Change 325044 merged by jenkins-bot:
API: Surface dimensions when requesting original image info

https://gerrit.wikimedia.org/r/325044

@Dbrant @bearND can you sign this off (e.g. resolve) if you now consider this fixed?

There's still work to be done in RESTBase to get this info into the summaries once the PageImages change goes live next week, so we shouldn't close it just yet.

When is PageImages API change going to be deployed? This probably requires a change in RESTBase's summary endpoint to include the original property, too.

@bearND According to the release tag on 2017-01-24

To expand a bit on the deploy timing, per the regular deployment cadence the change will go out to the testwikis on 1/24 (Tues), to Hebrew and Catalan WP on 1/25 (Wed), and to the rest of the Wikipedias on 1/26 (Thurs).

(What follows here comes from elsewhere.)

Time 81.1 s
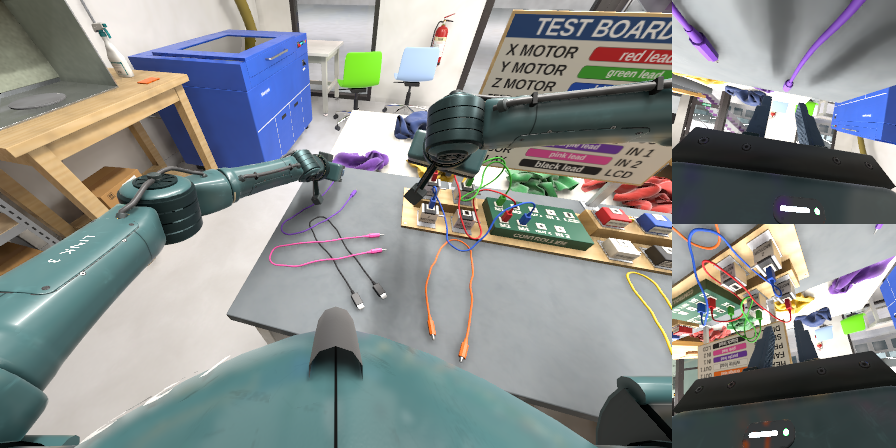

@bearND any time frame for implementing this functionality in RESTBase?

The MW API change will be deployed 1/26, we can't implement it in RESTBase before that's deployed. As soon as MW API change lands I will develop the RESTBase part. Assigning to myself to avoid loosing track of it.

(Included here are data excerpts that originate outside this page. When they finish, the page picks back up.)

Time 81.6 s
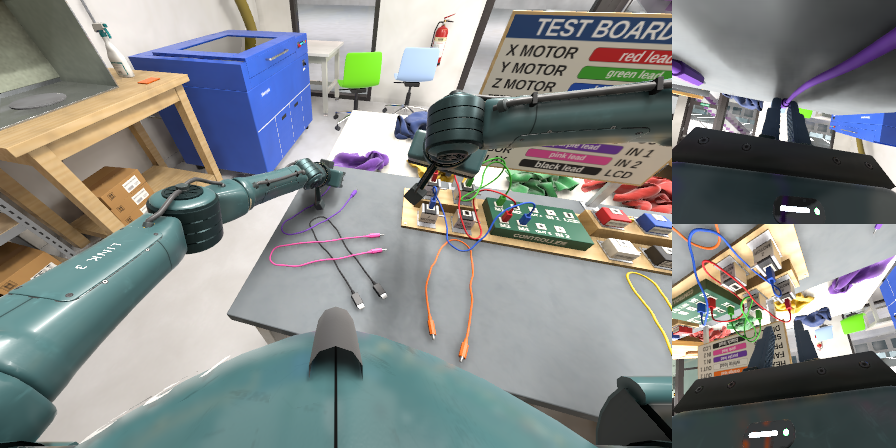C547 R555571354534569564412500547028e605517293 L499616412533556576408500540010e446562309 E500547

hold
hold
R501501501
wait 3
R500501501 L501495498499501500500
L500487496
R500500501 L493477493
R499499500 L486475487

Yep, I will prioritize this, so expect it to be done and deployed on 1/26 after the MW train.

The group2 wikis are still running 1.29.0-wmf.8 as the deployment of -wmf.9 was blocked. See T154683: MW-1.29.0-wmf.9 deployment blockers and its subtasks for more detail.

The RESTBase changes has been deployed. The summaries will be regenerated on each request that reaches RESTBase, but first Varnish caches has to expire.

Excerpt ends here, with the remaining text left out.